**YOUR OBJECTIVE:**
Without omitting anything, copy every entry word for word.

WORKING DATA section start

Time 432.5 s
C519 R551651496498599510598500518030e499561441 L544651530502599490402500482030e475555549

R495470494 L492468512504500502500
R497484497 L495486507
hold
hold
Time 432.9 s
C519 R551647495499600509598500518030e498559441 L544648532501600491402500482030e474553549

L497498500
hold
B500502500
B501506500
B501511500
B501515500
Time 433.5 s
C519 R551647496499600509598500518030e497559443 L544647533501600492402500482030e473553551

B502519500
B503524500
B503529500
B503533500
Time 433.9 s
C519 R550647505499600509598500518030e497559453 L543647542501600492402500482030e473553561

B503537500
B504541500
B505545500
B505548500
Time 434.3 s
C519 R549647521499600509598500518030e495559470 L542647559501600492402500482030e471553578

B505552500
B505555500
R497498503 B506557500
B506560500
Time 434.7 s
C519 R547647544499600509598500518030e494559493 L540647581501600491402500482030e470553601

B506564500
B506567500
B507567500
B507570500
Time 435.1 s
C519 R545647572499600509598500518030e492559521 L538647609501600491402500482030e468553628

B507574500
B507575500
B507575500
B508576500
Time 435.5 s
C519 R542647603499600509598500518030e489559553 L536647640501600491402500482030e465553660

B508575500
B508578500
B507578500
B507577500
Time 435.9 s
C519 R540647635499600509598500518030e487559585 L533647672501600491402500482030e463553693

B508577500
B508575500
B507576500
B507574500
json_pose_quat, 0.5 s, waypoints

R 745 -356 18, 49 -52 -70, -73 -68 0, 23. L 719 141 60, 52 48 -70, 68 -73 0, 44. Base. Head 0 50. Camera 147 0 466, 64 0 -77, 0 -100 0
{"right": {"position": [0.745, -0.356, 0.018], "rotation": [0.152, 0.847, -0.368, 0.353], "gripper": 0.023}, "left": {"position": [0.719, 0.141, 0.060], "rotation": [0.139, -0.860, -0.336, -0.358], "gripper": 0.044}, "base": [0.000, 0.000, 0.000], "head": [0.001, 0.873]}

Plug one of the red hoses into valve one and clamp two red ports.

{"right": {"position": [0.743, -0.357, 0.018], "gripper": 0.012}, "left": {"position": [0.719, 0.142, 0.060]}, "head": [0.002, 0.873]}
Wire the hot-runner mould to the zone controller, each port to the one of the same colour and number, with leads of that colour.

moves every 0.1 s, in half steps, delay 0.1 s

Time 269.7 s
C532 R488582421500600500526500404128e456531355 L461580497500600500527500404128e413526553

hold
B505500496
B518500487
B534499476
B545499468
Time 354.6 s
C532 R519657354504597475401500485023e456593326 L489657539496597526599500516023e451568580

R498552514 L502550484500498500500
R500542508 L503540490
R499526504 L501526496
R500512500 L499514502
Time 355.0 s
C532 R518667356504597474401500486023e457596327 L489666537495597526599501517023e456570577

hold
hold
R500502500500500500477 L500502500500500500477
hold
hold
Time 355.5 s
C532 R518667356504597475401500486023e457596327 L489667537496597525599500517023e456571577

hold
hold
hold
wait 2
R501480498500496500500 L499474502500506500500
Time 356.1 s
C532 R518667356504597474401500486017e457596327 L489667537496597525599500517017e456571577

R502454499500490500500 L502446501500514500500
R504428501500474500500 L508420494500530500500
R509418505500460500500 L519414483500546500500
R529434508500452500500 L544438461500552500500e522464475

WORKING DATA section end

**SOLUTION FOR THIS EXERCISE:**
Time 432.5 s
C519 R551651496498599510598500518030e499561441 L544651530502599490402500482030e475555549

R495470494 L492468512504500502500
R497484497 L495486507
hold
hold
Time 432.9 s
C519 R551647495499600509598500518030e498559441 L544648532501600491402500482030e474553549

L497498500
hold
B500502500
B501506500
B501511500
B501515500
Time 433.5 s
C519 R551647496499600509598500518030e497559443 L544647533501600492402500482030e473553551

B502519500
B503524500
B503529500
B503533500
Time 433.9 s
C519 R550647505499600509598500518030e497559453 L543647542501600492402500482030e473553561

B503537500
B504541500
B505545500
B505548500
Time 434.3 s
C519 R549647521499600509598500518030e495559470 L542647559501600492402500482030e471553578

B505552500
B505555500
R497498503 B506557500
B506560500
Time 434.7 s
C519 R547647544499600509598500518030e494559493 L540647581501600491402500482030e470553601

B506564500
B506567500
B507567500
B507570500
Time 435.1 s
C519 R545647572499600509598500518030e492559521 L538647609501600491402500482030e468553628

B507574500
B507575500
B507575500
B508576500
Time 435.5 s
C519 R542647603499600509598500518030e489559553 L536647640501600491402500482030e465553660

B508575500
B508578500
B507578500
B507577500
Time 435.9 s
C519 R540647635499600509598500518030e487559585 L533647672501600491402500482030e463553693

B508577500
B508575500
B507576500
B507574500
json_pose_quat, 0.5 s, waypoints

R 745 -356 18, 49 -52 -70, -73 -68 0, 23. L 719 141 60, 52 48 -70, 68 -73 0, 44. Base. Head 0 50. Camera 147 0 466, 64 0 -77, 0 -100 0
{"right": {"position": [0.745, -0.356, 0.018], "rotation": [0.152, 0.847, -0.368, 0.353], "gripper": 0.023}, "left": {"position": [0.719, 0.141, 0.060], "rotation": [0.139, -0.860, -0.336, -0.358], "gripper": 0.044}, "base": [0.000, 0.000, 0.000], "head": [0.001, 0.873]}

Plug one of the red hoses into valve one and clamp two red ports.

{"right": {"position": [0.743, -0.357, 0.018], "gripper": 0.012}, "left": {"position": [0.719, 0.142, 0.060]}, "head": [0.002, 0.873]}
Wire the hot-runner mould to the zone controller, each port to the one of the same colour and number, with leads of that colour.

moves every 0.1 s, in half steps, delay 0.1 s

Time 269.7 s
C532 R488582421500600500526500404128e456531355 L461580497500600500527500404128e413526553

hold
B505500496
B518500487
B534499476
B545499468
Time 354.6 s
C532 R519657354504597475401500485023e456593326 L489657539496597526599500516023e451568580

R498552514 L502550484500498500500
R500542508 L503540490
R499526504 L501526496
R500512500 L499514502
Time 355.0 s
C532 R518667356504597474401500486023e457596327 L489666537495597526599501517023e456570577

hold
hold
R500502500500500500477 L500502500500500500477
hold
hold
Time 355.5 s
C532 R518667356504597475401500486023e457596327 L489667537496597525599500517023e456571577

hold
hold
hold
wait 2
R501480498500496500500 L499474502500506500500
Time 356.1 s
C532 R518667356504597474401500486017e457596327 L489667537496597525599500517017e456571577

R502454499500490500500 L502446501500514500500
R504428501500474500500 L508420494500530500500
R509418505500460500500 L519414483500546500500
R529434508500452500500 L544438461500552500500e522464475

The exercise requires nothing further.